2011-03-06 10:14:05 UTC
dude your being so sexist... because your thinking. Feminists will try to cram crap on you like this. It doesn't work in western countries for sure, most sleep around but want morals... in middle eastern countries the latter applies, they are expected to behave humbly. therefore west world women = stupid, while middle eastern are stuck in their situation.
2011-03-06 10:16:29 UTC
In my experience, celibate women are that way because they are tired of men. They've had sex with men and didn't get what they wanted. It's not like sex is a biological need for women, like it is for men, so they're not missing out.

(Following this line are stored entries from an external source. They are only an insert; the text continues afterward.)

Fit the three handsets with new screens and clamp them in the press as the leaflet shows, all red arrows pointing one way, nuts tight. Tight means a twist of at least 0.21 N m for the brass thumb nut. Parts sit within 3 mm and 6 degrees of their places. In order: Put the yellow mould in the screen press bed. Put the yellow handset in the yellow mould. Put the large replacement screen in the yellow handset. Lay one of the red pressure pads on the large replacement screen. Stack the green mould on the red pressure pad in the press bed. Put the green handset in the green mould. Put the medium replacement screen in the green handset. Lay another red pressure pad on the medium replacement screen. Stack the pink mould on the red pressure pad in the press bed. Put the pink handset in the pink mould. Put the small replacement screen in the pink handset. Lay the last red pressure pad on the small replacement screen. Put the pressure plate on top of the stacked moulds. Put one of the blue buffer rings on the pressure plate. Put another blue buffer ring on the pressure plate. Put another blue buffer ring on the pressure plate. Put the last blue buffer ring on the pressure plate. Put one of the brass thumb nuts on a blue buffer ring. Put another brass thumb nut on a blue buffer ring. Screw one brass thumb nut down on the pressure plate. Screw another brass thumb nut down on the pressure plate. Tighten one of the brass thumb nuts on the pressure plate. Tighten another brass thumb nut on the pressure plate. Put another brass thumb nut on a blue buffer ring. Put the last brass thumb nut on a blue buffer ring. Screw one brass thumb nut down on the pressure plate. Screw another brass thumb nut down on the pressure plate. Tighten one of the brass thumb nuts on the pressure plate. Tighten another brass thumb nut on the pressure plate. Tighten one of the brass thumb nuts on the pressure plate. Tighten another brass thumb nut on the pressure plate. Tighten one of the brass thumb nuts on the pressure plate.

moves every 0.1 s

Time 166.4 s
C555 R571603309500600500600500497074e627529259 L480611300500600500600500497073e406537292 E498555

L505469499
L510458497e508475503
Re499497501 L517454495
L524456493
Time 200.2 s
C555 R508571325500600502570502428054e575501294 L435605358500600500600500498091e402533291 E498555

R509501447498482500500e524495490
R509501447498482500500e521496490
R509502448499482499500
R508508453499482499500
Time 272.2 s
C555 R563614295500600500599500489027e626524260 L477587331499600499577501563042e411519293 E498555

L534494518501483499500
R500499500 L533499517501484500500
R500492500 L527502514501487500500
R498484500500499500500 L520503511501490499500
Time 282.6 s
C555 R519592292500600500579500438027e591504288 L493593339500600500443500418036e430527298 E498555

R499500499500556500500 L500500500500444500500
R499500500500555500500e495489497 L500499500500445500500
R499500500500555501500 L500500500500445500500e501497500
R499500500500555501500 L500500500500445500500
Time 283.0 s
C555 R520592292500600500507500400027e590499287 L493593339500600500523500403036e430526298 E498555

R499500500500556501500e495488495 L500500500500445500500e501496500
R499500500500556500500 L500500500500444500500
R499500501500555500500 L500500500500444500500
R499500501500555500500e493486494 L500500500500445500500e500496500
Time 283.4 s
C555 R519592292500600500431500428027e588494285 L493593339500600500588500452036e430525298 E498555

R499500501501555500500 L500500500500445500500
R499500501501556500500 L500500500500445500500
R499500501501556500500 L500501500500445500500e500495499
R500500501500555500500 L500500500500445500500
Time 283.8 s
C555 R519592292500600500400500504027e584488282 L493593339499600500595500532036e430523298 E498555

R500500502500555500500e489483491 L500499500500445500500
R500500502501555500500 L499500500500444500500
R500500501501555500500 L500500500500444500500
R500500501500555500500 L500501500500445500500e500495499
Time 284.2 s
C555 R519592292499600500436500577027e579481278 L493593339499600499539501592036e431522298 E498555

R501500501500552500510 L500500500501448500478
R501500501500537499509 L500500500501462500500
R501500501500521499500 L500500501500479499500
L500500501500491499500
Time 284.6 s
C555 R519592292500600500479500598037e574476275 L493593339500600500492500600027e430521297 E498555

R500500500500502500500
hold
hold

Now that you know their reasons, do you still admire them?
2011-03-06 10:17:53 UTC
because it is patriarchal and reminiscent of biblical times which imply a mans ownership of a woman



it is also hypocritical because a man is not expected to be a virgin but women are - which of course is completely idiotic.
2011-03-06 10:20:23 UTC
Dude



Feminists are going to bash everything you say or do if you have a penis.